I like my students. They are very respectful to me as a teacher. They are much more charitable, generous and caring than I ever have been, for the most part. They are kind and helpful people who care about their neighbor. Even the left-liberal kids are not radical. People discuss things (in the halls, mostly) civilly. We are not yet like the colleges on the East & West Coasts. My students got a raw deal in the K-12 schools and the Church isn’t reaching them. I am a certified catechist in my Catholic diocese. I believe the effects of poverty have overwhelmed this area. I also believe the CCD program, a failure in logistics as well as handing on the faith, shares much of the blame for the tremendous apathy among Catholics here.

My Catholic students seem to me lost sheep without a shepherd.

The social justice tradition must, in the end, be called an intellectual tradition. These students are being formed, educated and catechized, whereas most students who identify with faith simply are not.

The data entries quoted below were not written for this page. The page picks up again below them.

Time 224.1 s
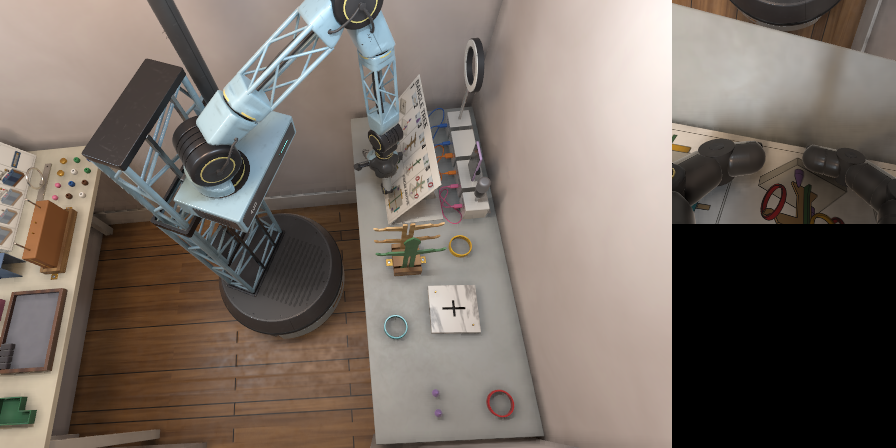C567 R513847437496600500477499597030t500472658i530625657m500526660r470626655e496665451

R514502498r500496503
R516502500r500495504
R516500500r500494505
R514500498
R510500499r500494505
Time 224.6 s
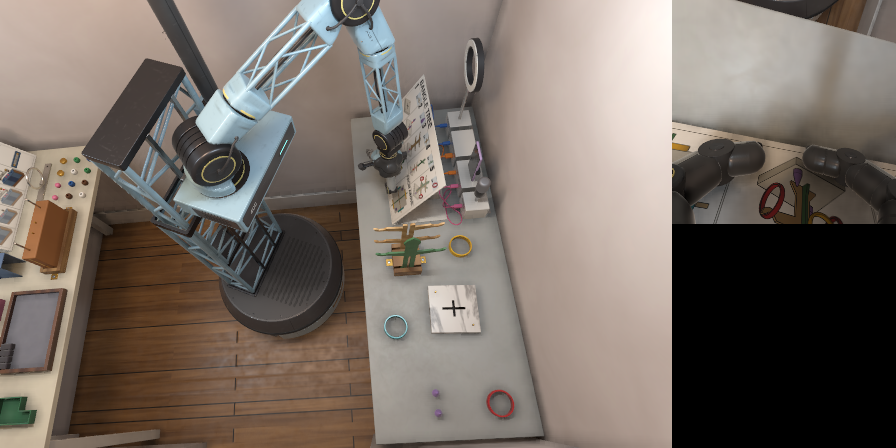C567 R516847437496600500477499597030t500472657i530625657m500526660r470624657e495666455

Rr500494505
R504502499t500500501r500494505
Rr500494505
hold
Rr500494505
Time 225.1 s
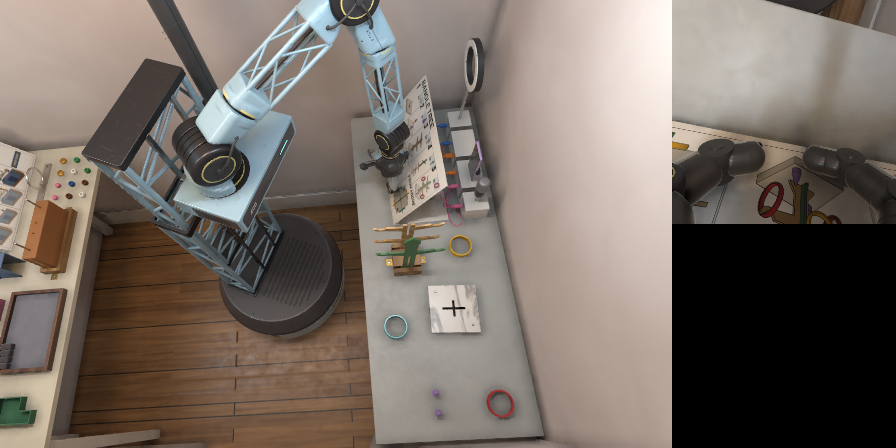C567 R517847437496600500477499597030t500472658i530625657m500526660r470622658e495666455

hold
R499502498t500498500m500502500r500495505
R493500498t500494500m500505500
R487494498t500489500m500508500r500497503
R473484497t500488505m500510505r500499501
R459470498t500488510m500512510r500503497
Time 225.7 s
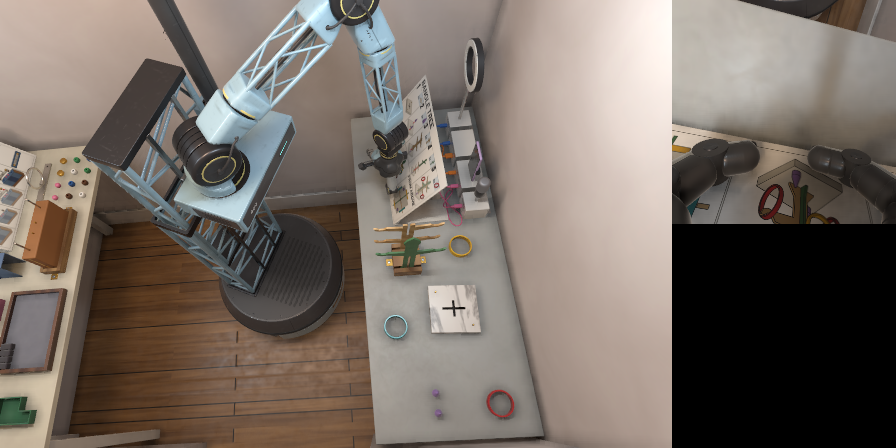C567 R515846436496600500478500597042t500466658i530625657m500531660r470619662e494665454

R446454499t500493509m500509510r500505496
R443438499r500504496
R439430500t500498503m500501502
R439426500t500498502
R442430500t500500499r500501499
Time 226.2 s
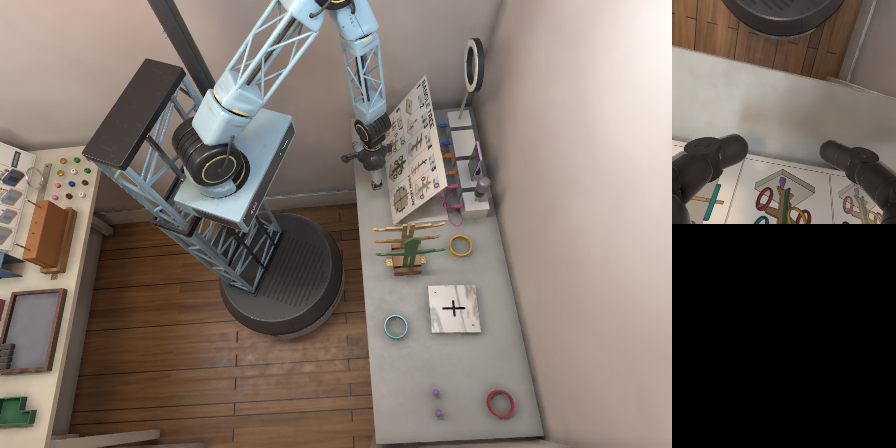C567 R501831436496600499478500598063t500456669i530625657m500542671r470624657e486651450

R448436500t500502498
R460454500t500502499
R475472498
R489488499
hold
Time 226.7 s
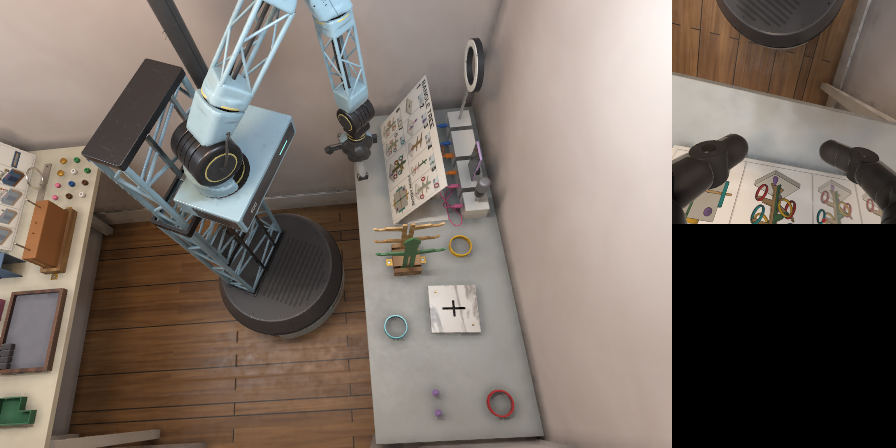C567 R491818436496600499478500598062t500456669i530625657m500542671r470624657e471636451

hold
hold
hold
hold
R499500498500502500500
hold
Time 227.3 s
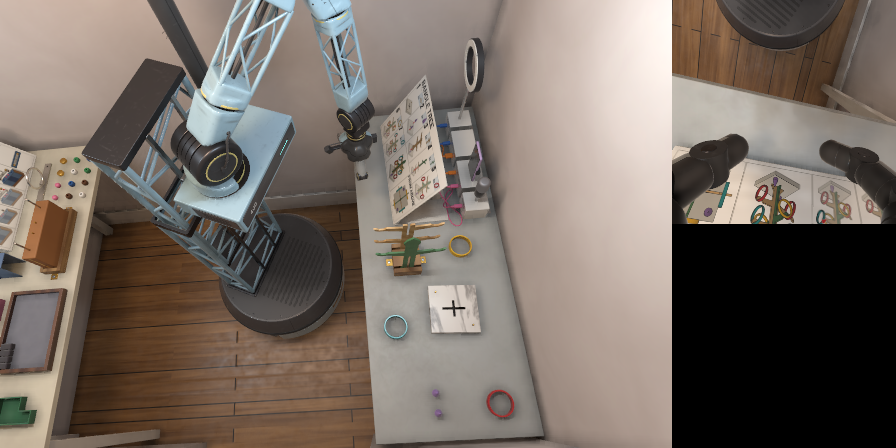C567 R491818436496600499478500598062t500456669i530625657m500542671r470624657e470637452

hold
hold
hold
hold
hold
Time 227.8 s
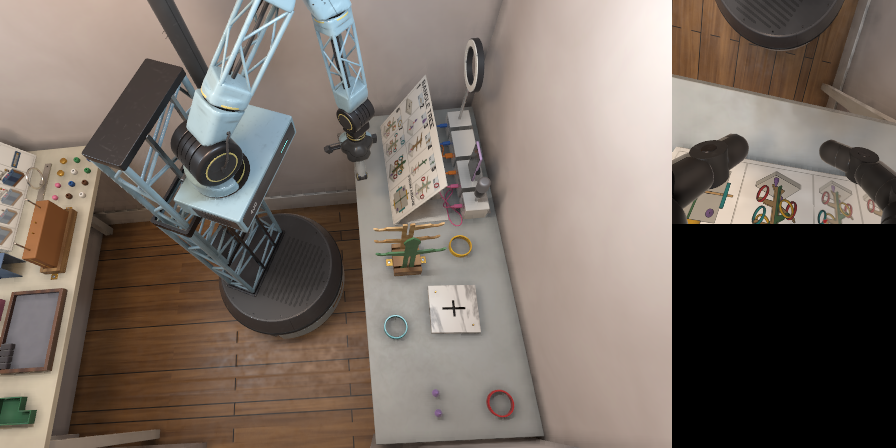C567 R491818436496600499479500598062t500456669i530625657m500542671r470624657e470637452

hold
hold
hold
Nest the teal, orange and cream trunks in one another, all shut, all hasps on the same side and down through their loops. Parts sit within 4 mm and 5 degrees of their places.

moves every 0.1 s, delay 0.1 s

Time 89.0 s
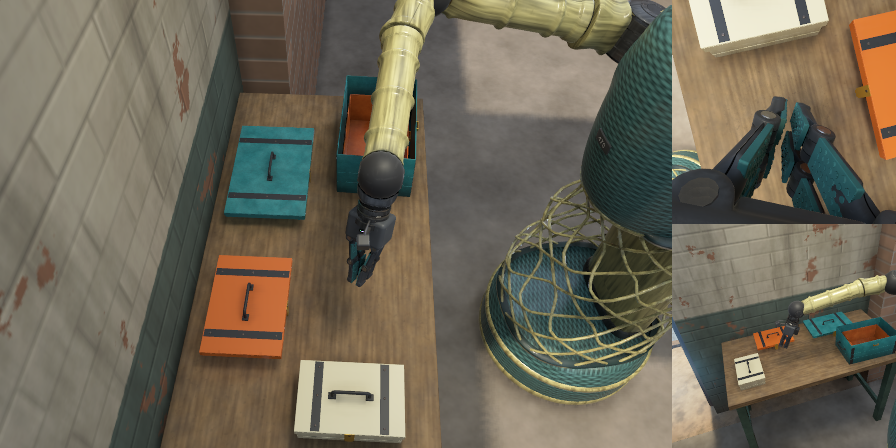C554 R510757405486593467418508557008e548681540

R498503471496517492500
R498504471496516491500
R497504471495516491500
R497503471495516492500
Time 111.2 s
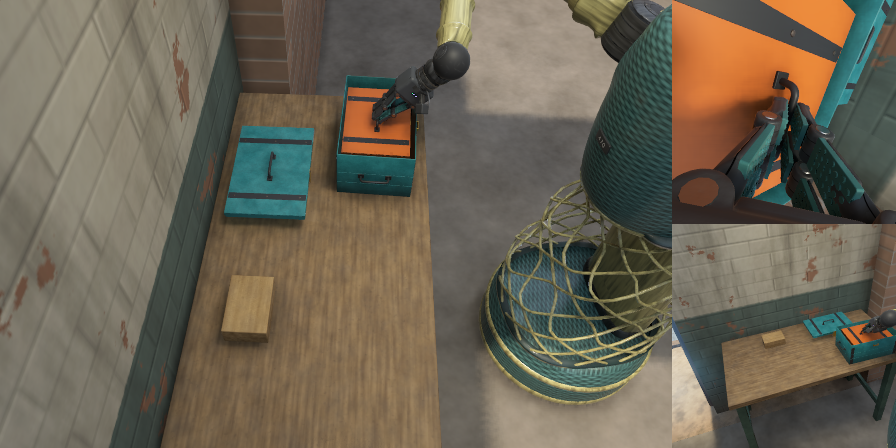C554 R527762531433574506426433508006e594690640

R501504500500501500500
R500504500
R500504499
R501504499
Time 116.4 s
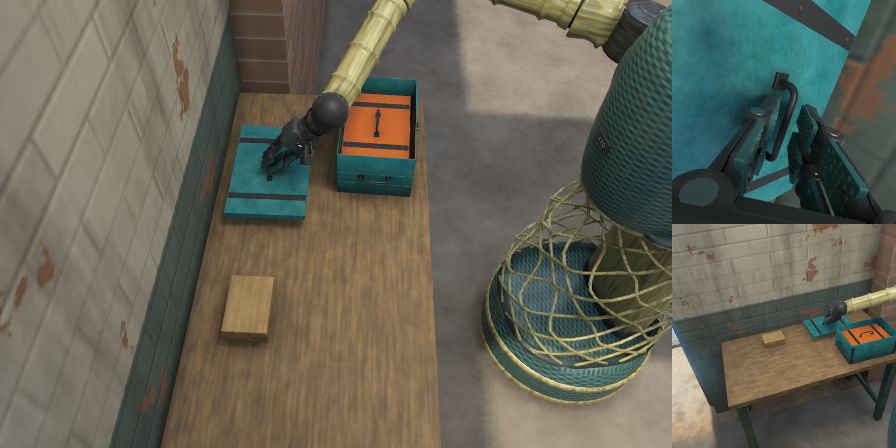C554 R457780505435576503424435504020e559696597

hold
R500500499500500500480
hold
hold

A neutral teacher in a course without content has few opportunities to do anything about that.

One last thing: my part of the world is not radical at all. Even if one no longer associates with religion, one does not disrespect it. Theirs is a family oriented culture. The young women have their babies. They will often then struggle as single mothers, but they have their babies. This was not true where I went to school. I don’t remember any students there having children, in or out of marriage. At this college, every class has many young women who are also mothers. There is no protest or uproar here because the general culture at my college is very conservative and the social justice movement here is only just beginning.

Educational neutrality is puzzling. I tend to think that we only begin to understand things in the humanities and social sciences by understanding point of view. Point of view journalism, at least in analysis and commentary, unlocks stories in a way neutrality cannot.

I cannot impose my viewpoint on students who are still struggling to understand themselves and their world. At the same time, it’s more than curious that a so-called traditional Catholic Christian who is certified as a catechist by a Catholic bishop is working doubletime to completely unravel the traditional understanding of the world.

It’s hard for me to believe that God wants me in this job since I am doing such a good job of empowering all those who oppose Him. God does indeed work in mysterious ways, or maybe I have to find a way out of the maze of neutrality.

Thank you for inquiring about my comment. I am honored. The American Conservative and your blog in particular are the best political writing on the Web.

Sadly, if any of this seems blogworthy, I would ask that you be vague enough that I can’t be identified. I don’t have tenure, and while the social justice contingent is not radicalized here yet, the majority of professors are. The students are not aware of all the politics yet; they just want a job. While things are quiet for now, I don’t think they will stay that way. After all, we have Title IX funding.